Fifteen: Mr. Johnson claims the defendants’ motion for summary judgment did
not address his religious rights claim against Ms. Swibas for “working in concert to
cancel (his) kosher diet under pretext.” Response [#67], p. 16. He also claims the
motion for summary judgment did not address his Eighth Amendment denial of medical
care claim against Ms. Ewers for her denial of medical attention when she did not set a
medical appointment for Mr. Johnson after she was notified of his symptoms. In the
recommendation, the magistrate judge noted Mr. Johnson’s allegation that Ms. Swibas
worked to cancel Mr. Johnson’s kosher diet. As the magistrate judge and the
defendants noted, these allegations were part of Mr. Johnson’s retaliation claim, which
was dismissed previously. Recommendation [#83] p. 19 n. 1; Reply [#74], p. 6 n. 1.
The magistrate judge did not err when she declined to re-visit a previously dismissed
claim. Further, as noted previously, the recommendation discusses the claim against
Ms. Ewers for her alleged denial of medical attention.

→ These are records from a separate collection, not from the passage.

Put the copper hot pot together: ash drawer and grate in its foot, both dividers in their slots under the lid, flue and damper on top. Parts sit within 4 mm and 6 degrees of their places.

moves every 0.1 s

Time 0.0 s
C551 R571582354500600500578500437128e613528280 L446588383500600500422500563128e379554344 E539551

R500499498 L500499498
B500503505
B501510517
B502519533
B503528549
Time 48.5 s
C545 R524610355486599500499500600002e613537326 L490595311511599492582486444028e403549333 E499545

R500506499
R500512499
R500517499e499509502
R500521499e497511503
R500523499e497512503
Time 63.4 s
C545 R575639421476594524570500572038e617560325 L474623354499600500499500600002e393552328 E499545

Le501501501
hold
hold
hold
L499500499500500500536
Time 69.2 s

I have reviewed de novo all portions of the recommendation to which Mr.
Johnson objects. After de novo review, I concur with the recommendation. Therefore,
I overrule the objections and I approve and adopt the recommendation.

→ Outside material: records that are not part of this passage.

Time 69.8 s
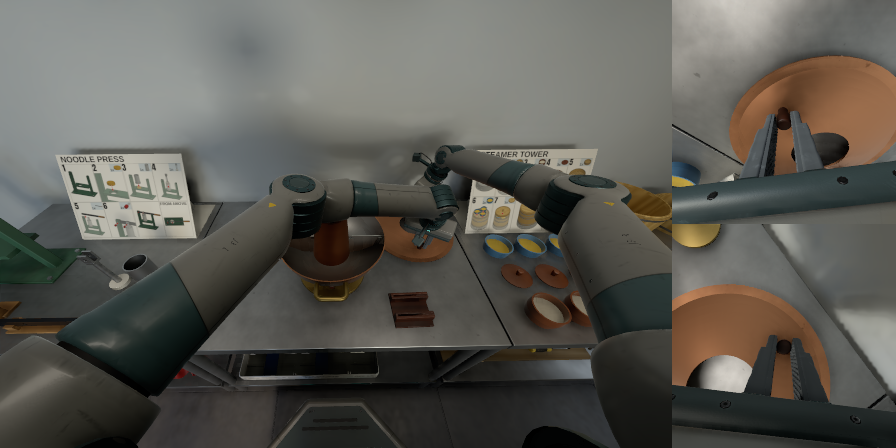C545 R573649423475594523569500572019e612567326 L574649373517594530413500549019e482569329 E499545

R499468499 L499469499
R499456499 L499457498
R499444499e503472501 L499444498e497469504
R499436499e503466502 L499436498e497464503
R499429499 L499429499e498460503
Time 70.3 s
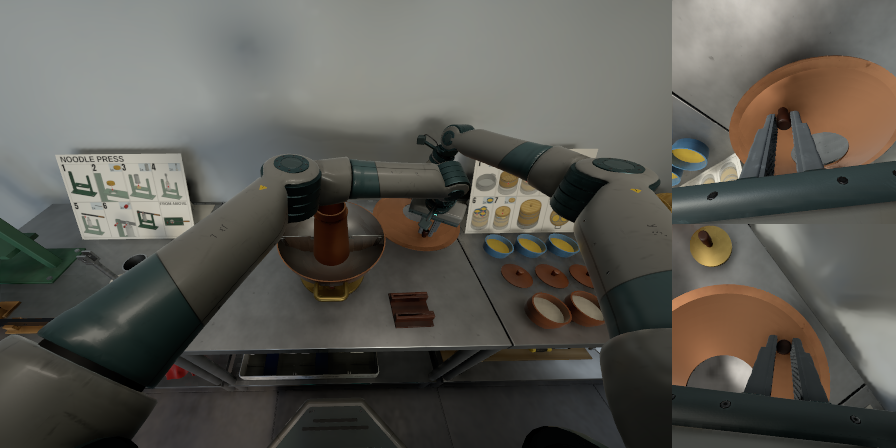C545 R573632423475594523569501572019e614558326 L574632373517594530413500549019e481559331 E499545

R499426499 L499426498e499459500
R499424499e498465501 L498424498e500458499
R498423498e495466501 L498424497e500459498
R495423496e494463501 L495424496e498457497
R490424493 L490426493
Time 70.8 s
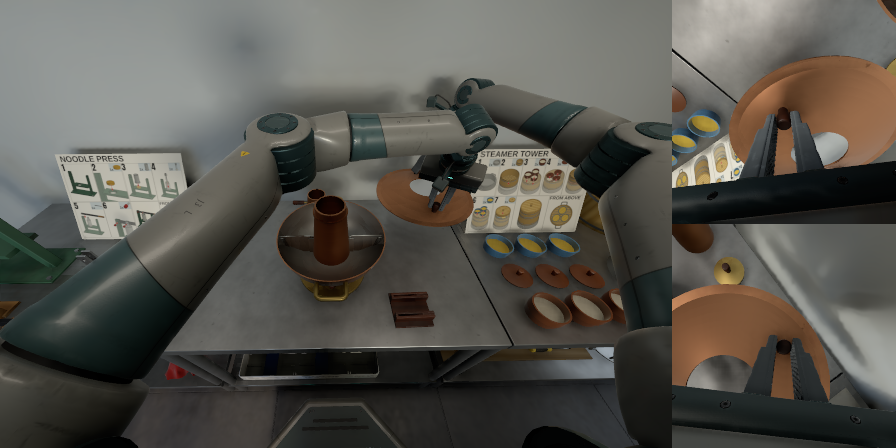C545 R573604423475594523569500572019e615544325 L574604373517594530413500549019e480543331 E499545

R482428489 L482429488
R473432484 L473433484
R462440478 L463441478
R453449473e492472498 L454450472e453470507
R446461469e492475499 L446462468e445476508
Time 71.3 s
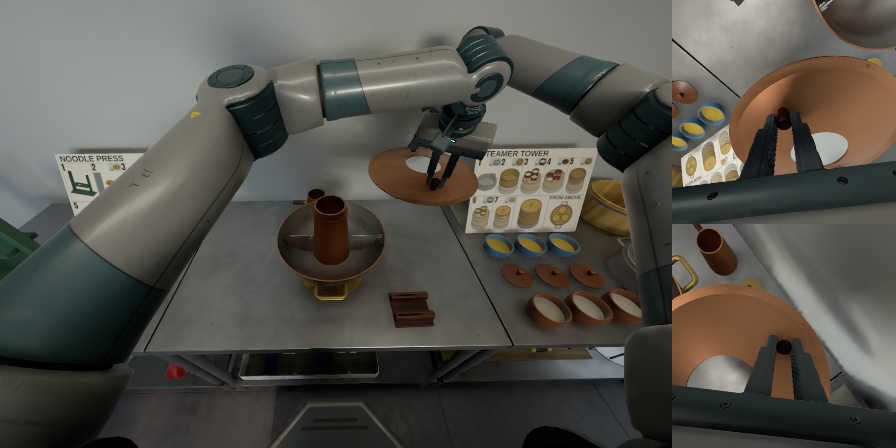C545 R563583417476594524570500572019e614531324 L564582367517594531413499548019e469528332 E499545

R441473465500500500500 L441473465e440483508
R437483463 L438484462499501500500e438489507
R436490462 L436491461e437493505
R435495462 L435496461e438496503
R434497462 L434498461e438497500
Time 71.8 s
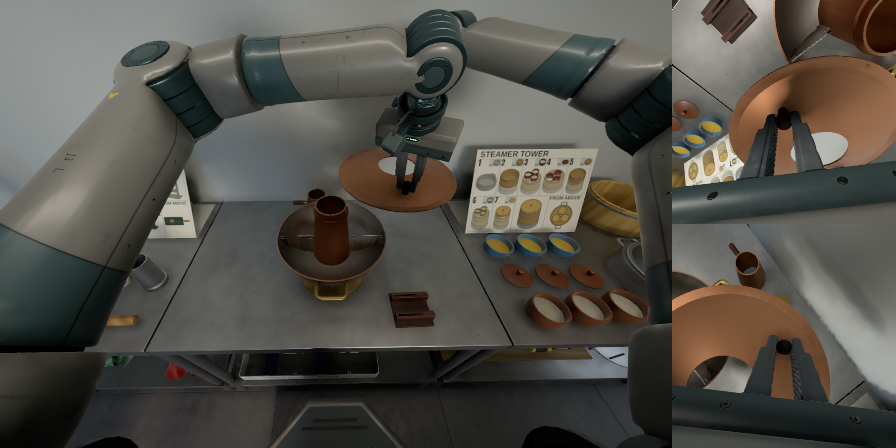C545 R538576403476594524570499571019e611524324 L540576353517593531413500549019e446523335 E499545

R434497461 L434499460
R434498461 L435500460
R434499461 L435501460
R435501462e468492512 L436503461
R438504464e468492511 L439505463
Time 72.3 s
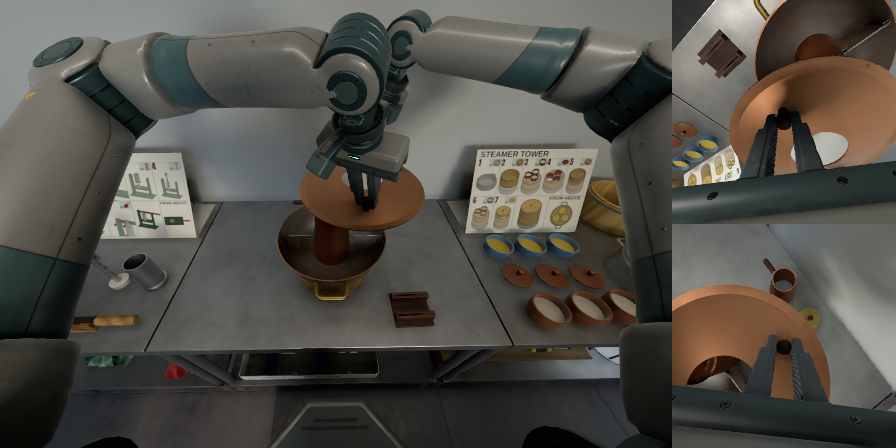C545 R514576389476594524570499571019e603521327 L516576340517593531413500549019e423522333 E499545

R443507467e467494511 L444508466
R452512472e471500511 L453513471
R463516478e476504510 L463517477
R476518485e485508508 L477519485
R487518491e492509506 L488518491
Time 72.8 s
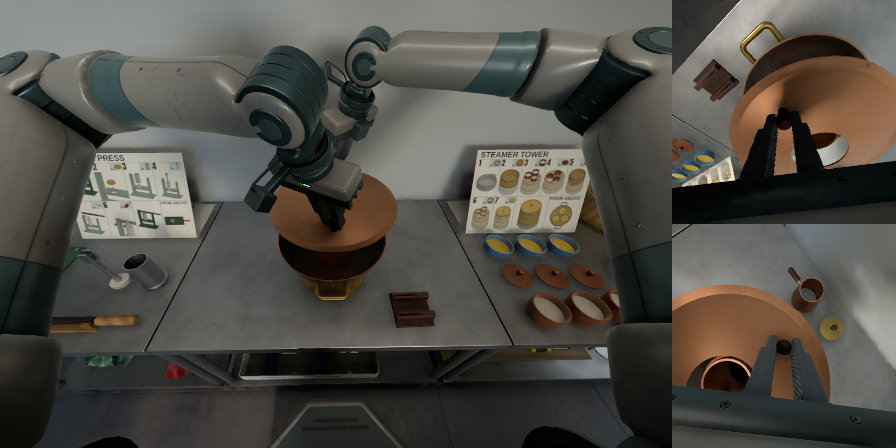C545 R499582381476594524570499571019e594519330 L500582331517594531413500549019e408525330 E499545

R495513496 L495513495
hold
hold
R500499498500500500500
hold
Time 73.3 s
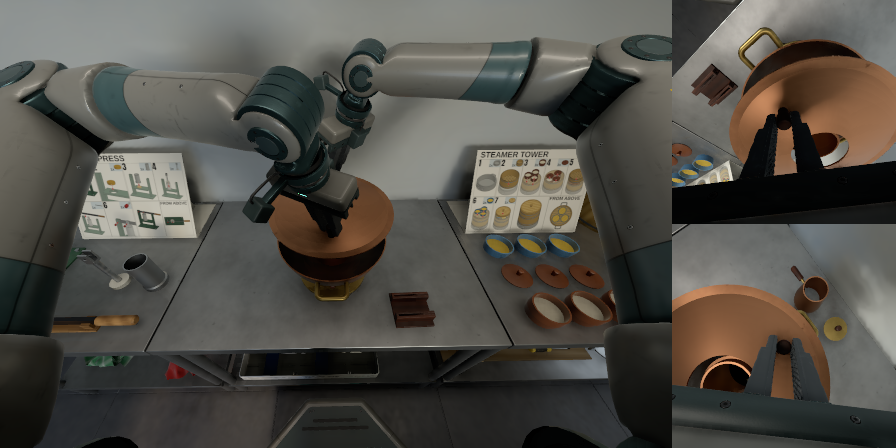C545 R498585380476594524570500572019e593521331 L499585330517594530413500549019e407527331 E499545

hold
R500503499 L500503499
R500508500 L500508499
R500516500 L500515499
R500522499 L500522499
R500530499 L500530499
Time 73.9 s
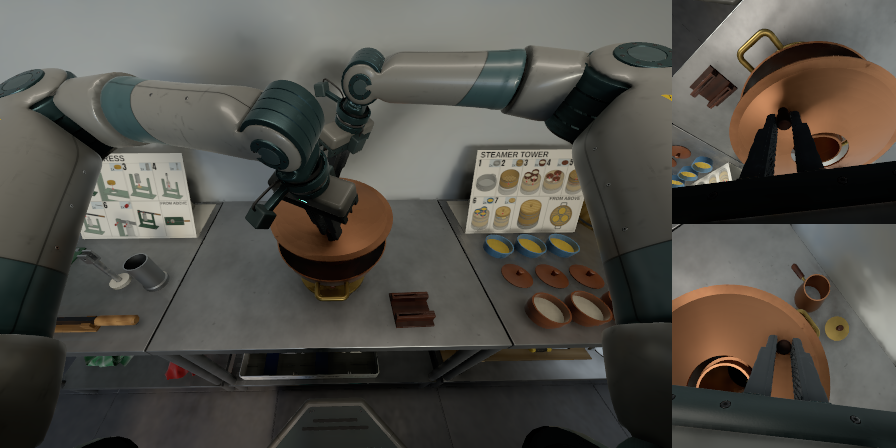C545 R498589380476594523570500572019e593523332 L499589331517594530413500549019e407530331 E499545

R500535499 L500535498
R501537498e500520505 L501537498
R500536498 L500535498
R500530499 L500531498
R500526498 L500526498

THEREFORE, IT IS ORDERED as follows:
1. That the Recommendation of United States Magistrate Judge [#83] is
approved and adopted as an order of this court;
2. That the objections [#86] of the plaintiff are overruled;
3. That under Fed. R. Civ. P. 56, the defendants’ Motion for Summary
Judgment [#63] is granted;
4. That summary judgment is granted in favor of the defendants on the Eighth
Amendment claim of the plaintiff against defendants Carie Swibas, Jo Ann Burt, and
Peggy Ewers and the First Amendment claim of the plaintiff against defendant Carie
5. That based on the Order to Dismiss in Part and To Assign Case [#10], the
Order Concerning Recommendation of the United States Magistrate Judge [#45],
and the present order, judgment shall enter against the plaintiff, Shane Johnson, and in
favor of all defendants named in this case, Carie Swibas, Jo Ann Burt, Charleen
Crockett, Kathleen Boyd, Peggy Ewers, Rick Raemisch, and Julie Russell, as to all
claims asserted by the plaintiff in this case;
6. That the defendants are awarded their costs to be taxed by the clerk of the
court in the time and manner prescribed in Fed. R. Civ. P. 54(d)(1) and
D.C.COLO.LCivR 54.1; and
7. That this case is closed.
Dated September 13, 2017, at Denver, Colorado.